Il coniglio, la cavia peruviana, il cincilla e gli altri piccoli mammiferi con i quali scegliamo di vivere in genere non hanno accesso all’esterno se non in rare occasioni.
In questo modo non possono esporsi per un tempo sufficiente alla luce solare diretta e all’azione dei raggi ultravioletti.
La conseguenza è un’insufficiente concentrazione di vitamina D nel sangue.

Cosa dicono gli studi?

Molti studi scientifici ci dicono che la mancata esposizione ad una quantità sufficiente di ultravioletti predispone a disturbi e patologie a carico soprattutto del sistema scheletrico ma non solo.
Nei Piccoli Mammiferi in particolare una carente esposizione alla luce solare diretta può essere una causa o concausa di patologia dentale, motivo in più per fare attenzione!

In conclusione

Nessun animale, proprio come noi, può vivere l’intera esistenza senza luce solare diretta, pena l’insorgenza di patologie anche gravi.
Non lo dimentichiamo…

A Febbraio 2016 è stato pubblicato un interessante articolo della collega Elisabetta Mancinelli dedicato all’importanza degli UVB per i Piccoli Mammiferi.

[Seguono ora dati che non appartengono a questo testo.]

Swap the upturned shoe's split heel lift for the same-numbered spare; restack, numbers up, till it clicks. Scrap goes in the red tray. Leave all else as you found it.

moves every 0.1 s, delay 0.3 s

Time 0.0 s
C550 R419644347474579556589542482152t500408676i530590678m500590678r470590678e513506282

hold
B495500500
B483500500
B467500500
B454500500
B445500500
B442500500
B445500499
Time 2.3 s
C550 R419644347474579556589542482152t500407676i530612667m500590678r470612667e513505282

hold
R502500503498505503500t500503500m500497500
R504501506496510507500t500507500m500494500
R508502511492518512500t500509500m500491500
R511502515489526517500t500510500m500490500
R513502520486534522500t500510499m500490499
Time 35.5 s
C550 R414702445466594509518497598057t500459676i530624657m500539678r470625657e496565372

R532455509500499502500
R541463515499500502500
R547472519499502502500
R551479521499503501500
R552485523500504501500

Si può leggere a questo link.

L’importanza della vitamina D

La vitamina D è una sostanza fondamentale che interviene in numerosi processi fisiologici: la crescita, lo sviluppo e il rimodellamento del tessuto osseo, la funzione neuromuscolare, il sistema cardiocircolatorio, la riproduzione, il sistema immunitario.
La vitamina D interviene anche attivamente nell’assorbimento intestinale di calcio, nel riassorbimento dai tubuli renali, nell’equilibrio calcio-fosforo e nella regolazione degli ormoni prodotti dalla paratiroide

Dove si trova la vitamina D?

Gli animali, noi compresi ovviamente, possono assumerla con la dieta o possono produrla previa esposizione agli UVB, con differenze tra una specie e l’altra.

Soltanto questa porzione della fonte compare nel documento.